In Justine Kurland’s photographs, shot across the American West, trains silently pass through the picture plane: Burnt red and yellow railroad cars emerge from tree-lined curves, bisect flat plains and disappear into the mouths of tunnels; weathered freight cars yoked together both dot the terrain and demarcate it. The images are inherently steeped in history — the bloody, relentless westward expansion of a nascent country and, today, the vast but aging infrastructure of a world power.
But, from 2005-2011, the locomotives also represented a negotiation between Kurland and her young child, Casper, as he joined her on the road for up to eight months of the year from the time he was a baby. Living out of a van and a camping tent in parks and rural stopovers, Casper became fascinated by the rumbling approach of each train’s procession. He often led her to the scenes in her photos, Kurland told CNN. In her images, his hair is often windblown, his gaze fixed on the blurred passing cars.
“Casper loved trains, and if I was going to schlep him on these road trips, it made sense that I would then incorporate trains into the photographs that I was making,” she said in a video call with CNN.
For a long time, Kurland didn’t show the work she had made as they traveled together, except for a handful of images of Casper in “Highway Kind,” her 2016 book that pieced together multiple bodies of work she had shot on the road to better understand American mythologies.
Across her three-decade career, Kurland has frequently photographed people on the fringes of society, staging scenes of runaway girls and documenting communes, transient lifestyles and spiritual experiences. But she’d never shown portraits of herself, and for a long time the idea of presenting an entire monograph on her son seemed too “sentimental,” she explained.
Though even at the time, she knew there “something significant enough about our life on the road that I needed to document,” Kurland noted, “I just hid those photos away.”
A nomadic family portrait
In the years since, however, Kurland has gained perspective on the resonance of their images and journeys together. It is rare to think of a traditional family unit as a nomadic mother and child, and rarer, still, to make family images that don’t sit in nostalgia, or mark all the little triumphs of boyhood. Kurland and Casper are, instead, often solitary figures, even together, with their own inner lives. They set out West in a tradition mythologized by men, from explorers to photographers and writers.

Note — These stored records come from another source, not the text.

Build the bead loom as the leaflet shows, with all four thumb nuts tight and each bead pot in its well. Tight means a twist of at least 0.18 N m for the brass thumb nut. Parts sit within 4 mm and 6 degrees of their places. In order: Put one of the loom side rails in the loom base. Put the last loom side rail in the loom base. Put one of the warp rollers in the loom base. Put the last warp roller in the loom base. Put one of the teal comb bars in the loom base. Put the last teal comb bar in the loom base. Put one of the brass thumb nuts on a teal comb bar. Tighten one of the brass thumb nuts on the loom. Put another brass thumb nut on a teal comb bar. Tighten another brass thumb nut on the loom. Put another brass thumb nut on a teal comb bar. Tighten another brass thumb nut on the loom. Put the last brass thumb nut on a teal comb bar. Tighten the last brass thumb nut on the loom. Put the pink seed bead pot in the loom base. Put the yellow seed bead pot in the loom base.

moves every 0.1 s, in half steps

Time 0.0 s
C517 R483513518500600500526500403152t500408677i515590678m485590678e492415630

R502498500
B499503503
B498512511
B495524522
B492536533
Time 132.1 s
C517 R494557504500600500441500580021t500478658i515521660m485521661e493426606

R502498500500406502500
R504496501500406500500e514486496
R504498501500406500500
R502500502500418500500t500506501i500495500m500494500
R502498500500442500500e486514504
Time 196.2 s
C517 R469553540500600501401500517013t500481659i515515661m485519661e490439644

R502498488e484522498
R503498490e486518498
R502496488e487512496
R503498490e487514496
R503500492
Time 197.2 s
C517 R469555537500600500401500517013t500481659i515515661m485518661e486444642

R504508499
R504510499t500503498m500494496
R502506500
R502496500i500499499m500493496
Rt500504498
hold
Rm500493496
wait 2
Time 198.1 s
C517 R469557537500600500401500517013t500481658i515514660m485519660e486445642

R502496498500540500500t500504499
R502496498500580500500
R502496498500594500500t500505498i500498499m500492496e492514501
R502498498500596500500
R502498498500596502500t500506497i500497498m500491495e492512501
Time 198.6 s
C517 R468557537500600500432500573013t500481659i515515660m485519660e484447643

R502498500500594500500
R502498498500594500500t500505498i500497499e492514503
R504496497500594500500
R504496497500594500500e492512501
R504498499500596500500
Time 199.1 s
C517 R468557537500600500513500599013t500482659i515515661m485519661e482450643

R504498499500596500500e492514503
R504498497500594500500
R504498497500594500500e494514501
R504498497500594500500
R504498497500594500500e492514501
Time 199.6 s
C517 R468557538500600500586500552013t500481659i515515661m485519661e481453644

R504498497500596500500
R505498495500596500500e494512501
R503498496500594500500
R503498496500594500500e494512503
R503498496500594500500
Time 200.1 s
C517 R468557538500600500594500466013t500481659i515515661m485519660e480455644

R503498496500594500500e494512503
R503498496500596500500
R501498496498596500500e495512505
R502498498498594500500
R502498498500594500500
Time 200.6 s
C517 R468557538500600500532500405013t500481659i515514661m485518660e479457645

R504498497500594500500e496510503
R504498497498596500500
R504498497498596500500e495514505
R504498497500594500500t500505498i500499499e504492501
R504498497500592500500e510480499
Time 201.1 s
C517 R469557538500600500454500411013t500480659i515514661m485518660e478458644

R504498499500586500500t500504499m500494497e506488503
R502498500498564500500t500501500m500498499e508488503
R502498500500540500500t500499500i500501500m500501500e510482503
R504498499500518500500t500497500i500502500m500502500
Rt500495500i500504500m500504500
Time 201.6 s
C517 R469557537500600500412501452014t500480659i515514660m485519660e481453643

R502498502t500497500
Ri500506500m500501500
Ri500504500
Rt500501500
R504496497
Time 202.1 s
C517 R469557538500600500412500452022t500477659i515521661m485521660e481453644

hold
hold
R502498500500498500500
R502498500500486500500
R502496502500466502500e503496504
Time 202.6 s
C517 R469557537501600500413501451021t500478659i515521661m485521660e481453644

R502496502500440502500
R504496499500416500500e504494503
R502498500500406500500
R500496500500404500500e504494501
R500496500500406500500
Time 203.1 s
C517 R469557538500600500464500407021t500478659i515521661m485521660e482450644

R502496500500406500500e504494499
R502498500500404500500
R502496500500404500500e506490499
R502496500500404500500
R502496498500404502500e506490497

“What’s important in thinking about these pictures… is to (consider) what a family album could look like, that doesn’t look like the way we think of motherhood,” she said.
The photos that make up “This Train,” newly-published by Mack Books, are presented as a duality. In the book, accordion-style pages pull out, following the pair’s life on the road: On one side, Kurland prepares a meal at a fold-out table while Casper looks out over the firepit; Casper holds a hollowed lost tooth in palm of his hand. On the reverse, the series of trains weave in and out of the American landscape. Some were taken by Casper, in fact, clicking the shutter for his mom, as he and Kurland discussed in a conversation published in Aperture in 2016.
“Sometimes we would wait so long,” Kurland told him of their patience for trains to appear. “Sometimes we would wait all day.”
Embedded histories
Kurland calls the book “a love letter to Casper,” who is now 19 years old, but also “an acknowledgement that his life wasn’t so easy.” Though for years he thought his life was normal — that other mothers at highway rest stops were photographers with their kids, too — he had a hard time adjusting to school when she enrolled him as a six-year-old, she said.
“There’s certain kinds of ideas of normalcy (in) family life that, when you divert… it makes things significantly more complicated,” Kurland said.
Living off irregular paychecks, Kurland and Casper would sometimes have to “hunker down” at campsites until a deposit came through.
“There were really harrowing times on the road… we’d have to sleep in a garage, and I was making macaroni and cheese on a Bunsen burner for Casper because we had to wait until the mechanic had fixed my 10-year-old van with like 250,000 miles on it,” she said.
In 2008, when the recession hit, Kurland took a teaching job that provided a steadier income, and reduced her road trips to summer and winter breaks. Casper’s father had become more involved in his life by that point, she noted — and after he turned 11, Casper asked to stop traveling entirely.
As “This Train” details, as much as the book is about their relationship, there’s other darker narratives implicit in Kurland’s images. The rail system symbolizes the markings of colonial settlers on the land — the forced migration and demise of Indigenous populations, as well as the deaths of some 1,200 Chinese immigrants who laid the tracks, the latter of which the scholar Lily Cho addresses in an essay for the book. In that way, Kurland’s reverse images of lone trains have a spectral presence, tracing and retracing the same pathways of the dead who built them.
“If I’m pointing my camera at the trains because Casper loves them, I’m still also pointing at the history embedded in the landscape of those trains,” Kurland said. Fifteen years later, she explained, she looks at the images from a more “critical distance,” she explained, one that deeply considers the landscapes’ significance in US history.
Her interpretations — and those of viewers — will likely keep shifting, she acknowledges, just like any other photograph seen by different people over a period of time. “The thing that’s beautiful about every photograph is that they get to change,” she said. “They don’t have fixed meaning; no photograph does.”